Il est souvent stipulé dans les conventions de cession d’actions une clause de non-concurrence dont la validité est soumise à un contrôle de proportionnalité aux intérêts légitimes à protéger.

A défaut de stipulation contractuelle, une obligation de non-concurrence légale a été dégagée de la garantie légale de non-éviction des articles 1626 et suivants du Code civil, qui a pour objet d’assurer à l’acquéreur la possession paisible de la chose vendue après la délivrance de celle-ci.

En l’espèce, deux actionnaires d’une société informatique ont cédé leurs actions en 2007 à une société tierce intervenant sur le même marché. Toutefois, en 2010, une société qui intervient sur un marché similaire est créée par l’un des cédants et rejoint quelques temps après par le second cédant.
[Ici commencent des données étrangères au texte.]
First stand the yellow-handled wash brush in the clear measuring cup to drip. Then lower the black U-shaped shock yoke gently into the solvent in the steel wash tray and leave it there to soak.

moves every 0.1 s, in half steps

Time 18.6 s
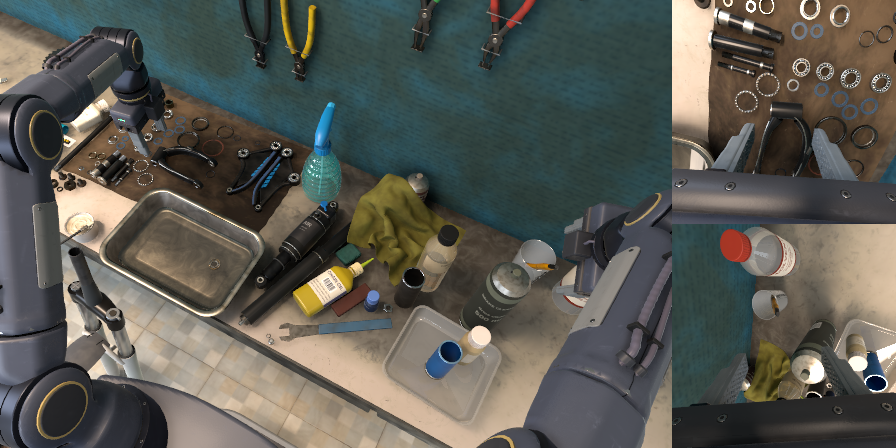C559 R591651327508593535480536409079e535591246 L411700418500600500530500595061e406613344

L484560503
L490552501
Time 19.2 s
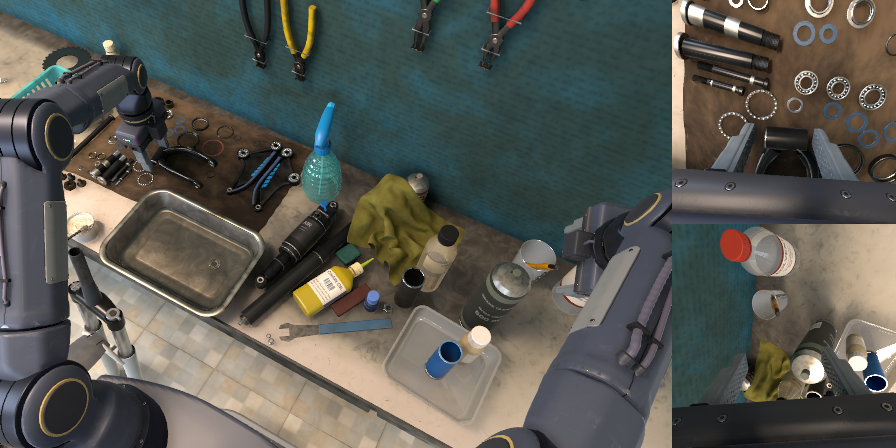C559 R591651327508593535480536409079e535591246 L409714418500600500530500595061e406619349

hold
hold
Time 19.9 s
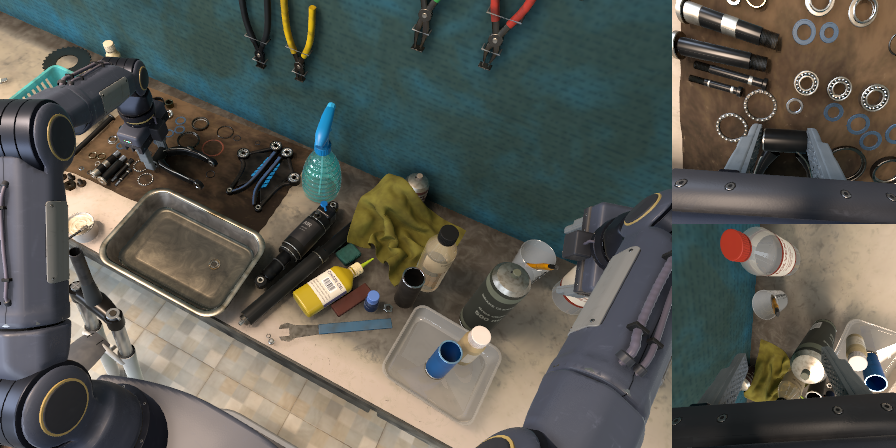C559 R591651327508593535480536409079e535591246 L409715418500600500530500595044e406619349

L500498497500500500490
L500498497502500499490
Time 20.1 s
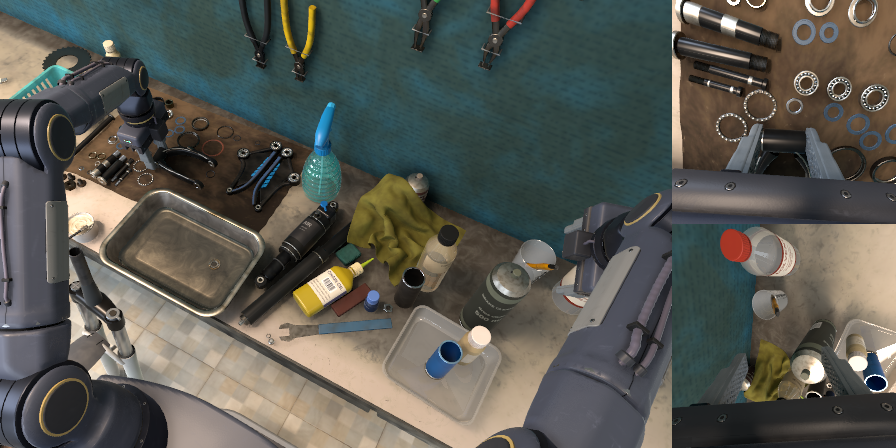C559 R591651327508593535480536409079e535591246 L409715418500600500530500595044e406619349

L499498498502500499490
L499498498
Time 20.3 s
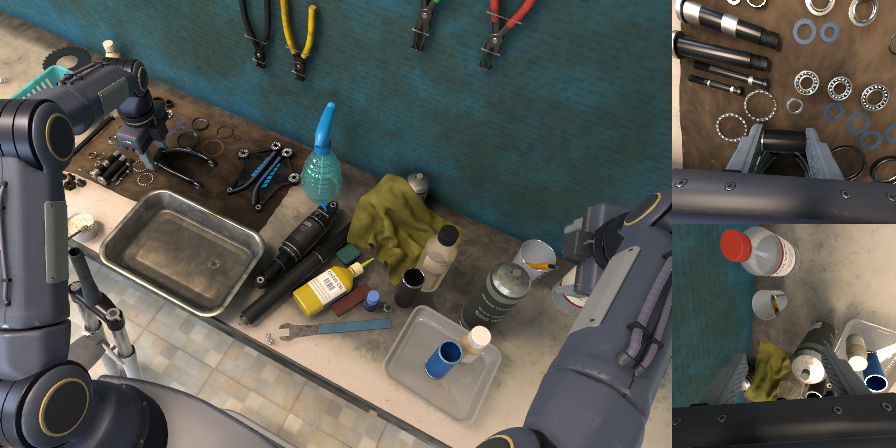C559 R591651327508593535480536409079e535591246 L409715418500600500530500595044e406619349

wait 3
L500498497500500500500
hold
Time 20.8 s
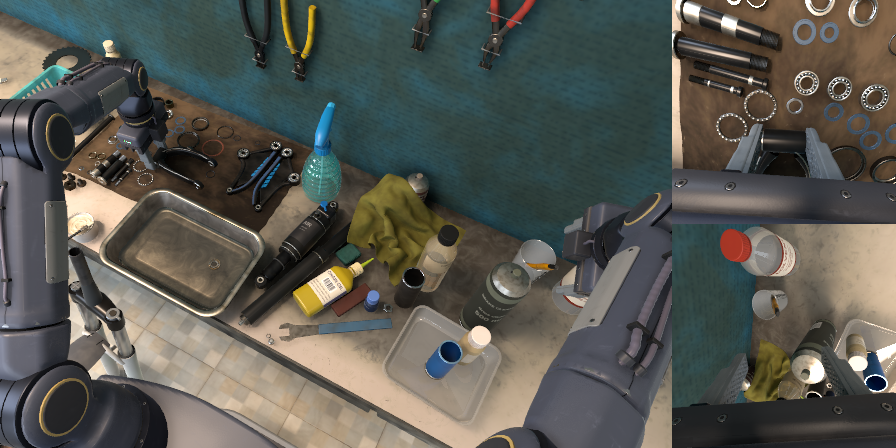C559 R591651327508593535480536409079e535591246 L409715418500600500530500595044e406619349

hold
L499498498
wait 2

Accusé de s’être implanté dans le même secteur d’activité, de proposer un produit concurrent, et de détournement de clientèle, la société inquisitrice des actions engage une action contre les vendeurs et invoque à ce titre la garantie légale d’éviction, laquelle comprend donc l’interdiction de se rétablir.
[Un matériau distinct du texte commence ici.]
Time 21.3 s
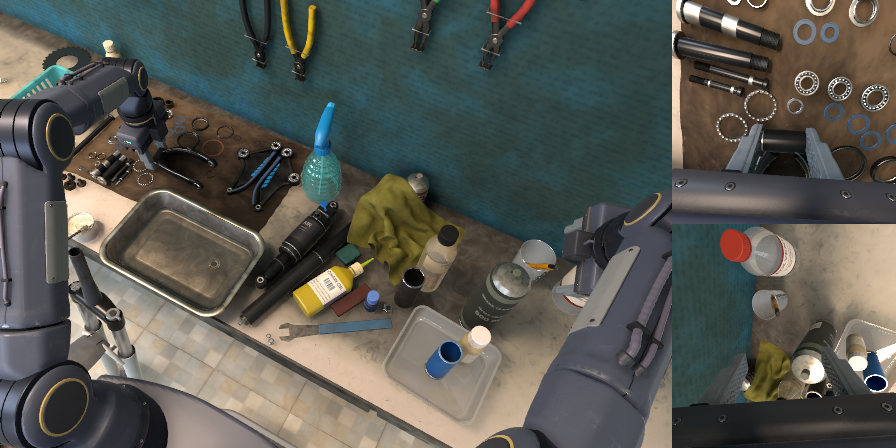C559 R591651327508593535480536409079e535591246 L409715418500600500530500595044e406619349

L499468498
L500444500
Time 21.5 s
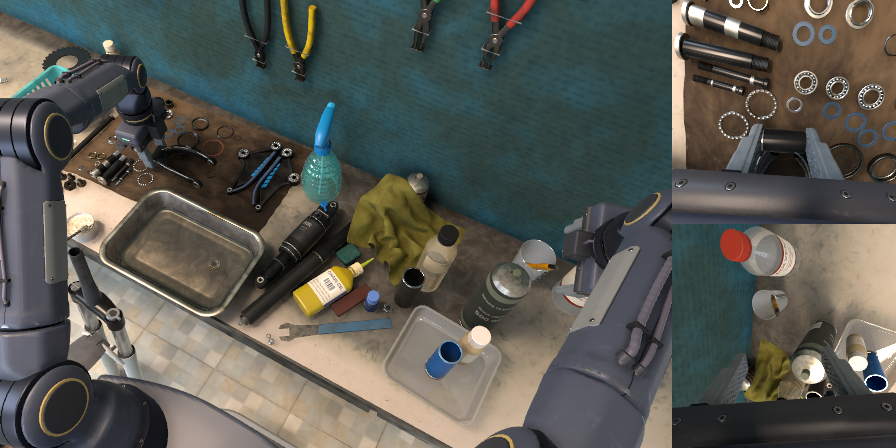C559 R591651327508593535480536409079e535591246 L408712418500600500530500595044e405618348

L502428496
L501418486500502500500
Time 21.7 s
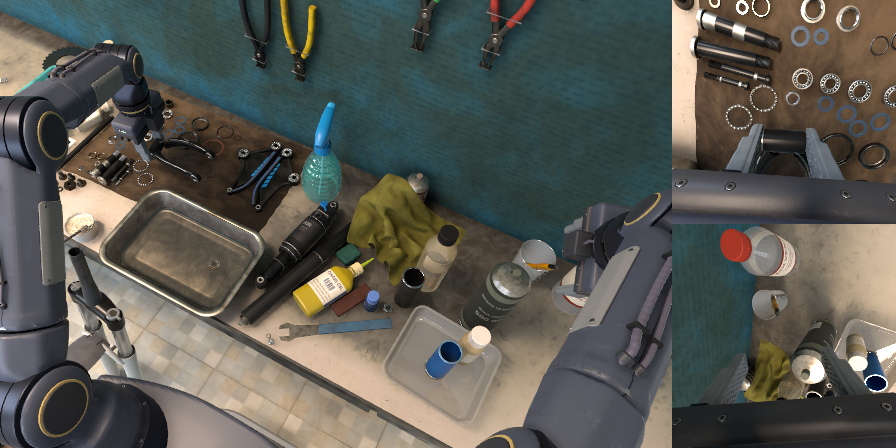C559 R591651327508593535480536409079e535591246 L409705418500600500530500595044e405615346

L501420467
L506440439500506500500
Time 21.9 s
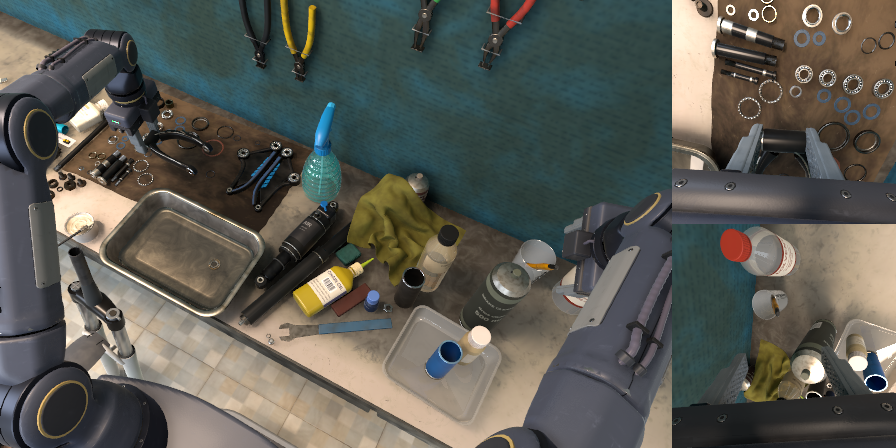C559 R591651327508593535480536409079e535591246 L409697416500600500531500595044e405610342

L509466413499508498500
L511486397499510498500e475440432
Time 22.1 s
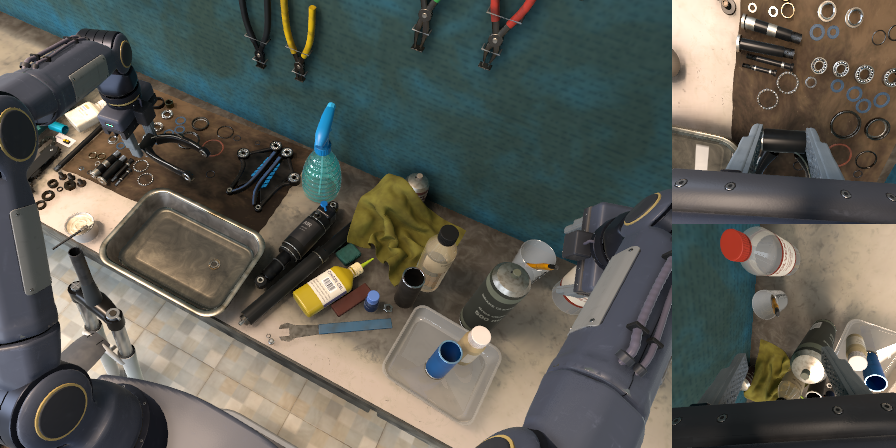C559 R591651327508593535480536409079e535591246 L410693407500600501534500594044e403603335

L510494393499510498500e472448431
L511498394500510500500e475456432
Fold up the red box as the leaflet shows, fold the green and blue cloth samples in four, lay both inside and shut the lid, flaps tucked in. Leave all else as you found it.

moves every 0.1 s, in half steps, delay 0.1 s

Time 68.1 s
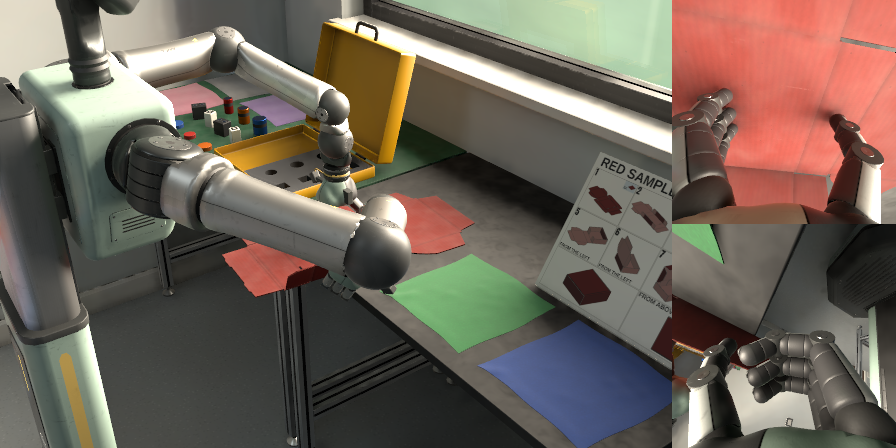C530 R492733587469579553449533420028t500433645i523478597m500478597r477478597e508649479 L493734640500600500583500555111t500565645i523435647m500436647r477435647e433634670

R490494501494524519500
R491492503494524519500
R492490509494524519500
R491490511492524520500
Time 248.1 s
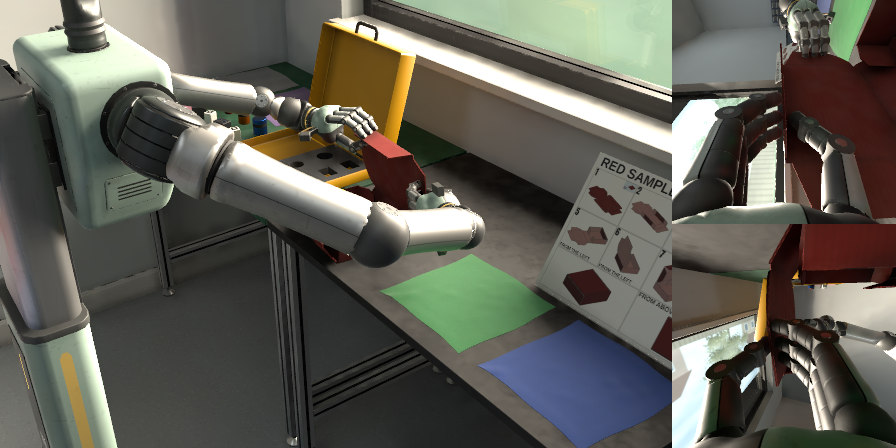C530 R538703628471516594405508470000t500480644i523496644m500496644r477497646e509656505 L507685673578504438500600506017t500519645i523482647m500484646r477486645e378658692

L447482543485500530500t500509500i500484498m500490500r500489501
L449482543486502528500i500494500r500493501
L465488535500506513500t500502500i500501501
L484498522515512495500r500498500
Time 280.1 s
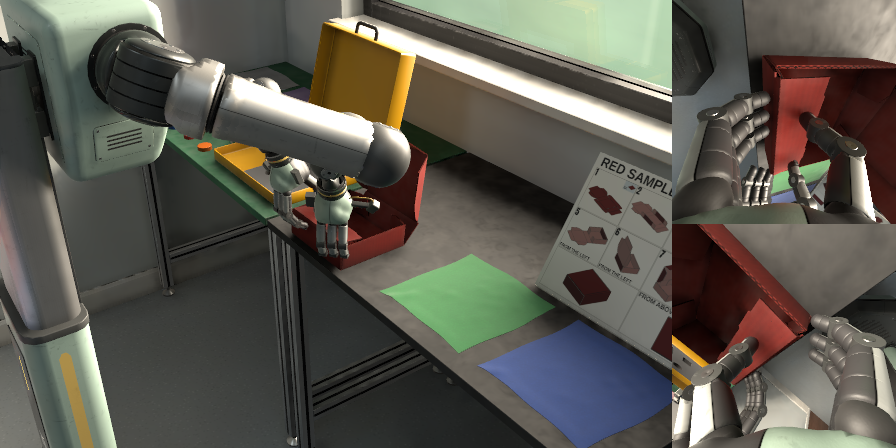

La Cour d’appel condamne les vendeurs au titre du manquement à leur obligation née de la garantie légale d’éviction.

Par une décision du 10 novembre 2021 (Cass. Com, 10 nov. 2021, n°21-11.975), la Cour de cassation reproche à la Cour d’appel de ne pas avoir recherché si l’obligation de non-concurrence résultant de la garantie d’éviction est proportionnée à l’atteinte subie à la liberté du commerce et de l’industrie.
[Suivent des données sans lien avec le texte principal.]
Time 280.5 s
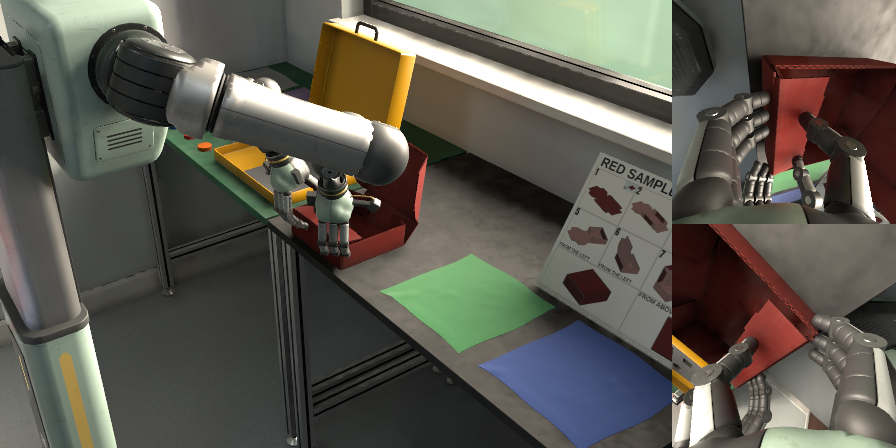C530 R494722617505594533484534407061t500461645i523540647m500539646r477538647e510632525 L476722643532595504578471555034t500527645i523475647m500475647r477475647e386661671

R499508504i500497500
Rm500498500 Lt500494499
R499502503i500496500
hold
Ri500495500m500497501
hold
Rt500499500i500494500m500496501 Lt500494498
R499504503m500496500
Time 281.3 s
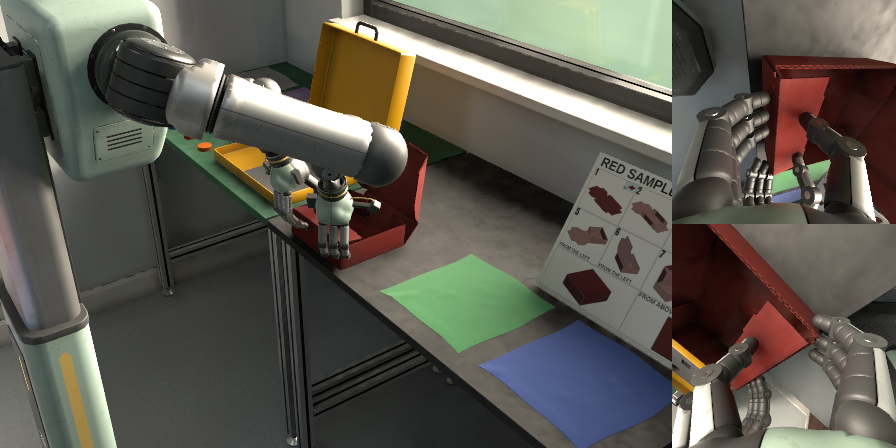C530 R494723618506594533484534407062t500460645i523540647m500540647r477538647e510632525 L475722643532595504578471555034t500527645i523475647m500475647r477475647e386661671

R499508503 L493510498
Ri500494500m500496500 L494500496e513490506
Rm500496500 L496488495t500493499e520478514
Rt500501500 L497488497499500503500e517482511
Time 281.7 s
La Cour de cassation avait déjà pu juger que « la garantie légale d’éviction du fait personnel du vendeur n’entraîne pour celui-ci, s’agissant de la cession des actions d’une société, l’interdiction de se rétablir, que si ce rétablissement est de nature à empêcher les acquéreurs de ces actions de poursuivre l’activité économique de la société et de réaliser l’objet social » (Cass. Com. 21 janvier 1997, n°94-15.207).

Or, dans la présente décision, la Cour de cassation censure la décision de la Cour d’appel pour défaut de base légale, c’est-à-dire pour défaut de motivation et introduit, ainsi, le contrôle de proportionnalité pour la mise en œuvre de la garantie légale d’éviction.

Ce faisant, la Cour de cassation va plus loin et unifie l’interprétation de l’obligation de non-concurrence qui résulte de la garantie légale d’éviction et le régime des clauses de non-concurrence en exigeant la recherche légitime de proportionnalité entre la garantie et la liberté du commerce et de l’industrie.

Conseil : Il est important de soigner la rédaction des clauses de non-concurrence insérées dans les contrats et de veiller, ainsi, à l’équilibre des intérêts en présence.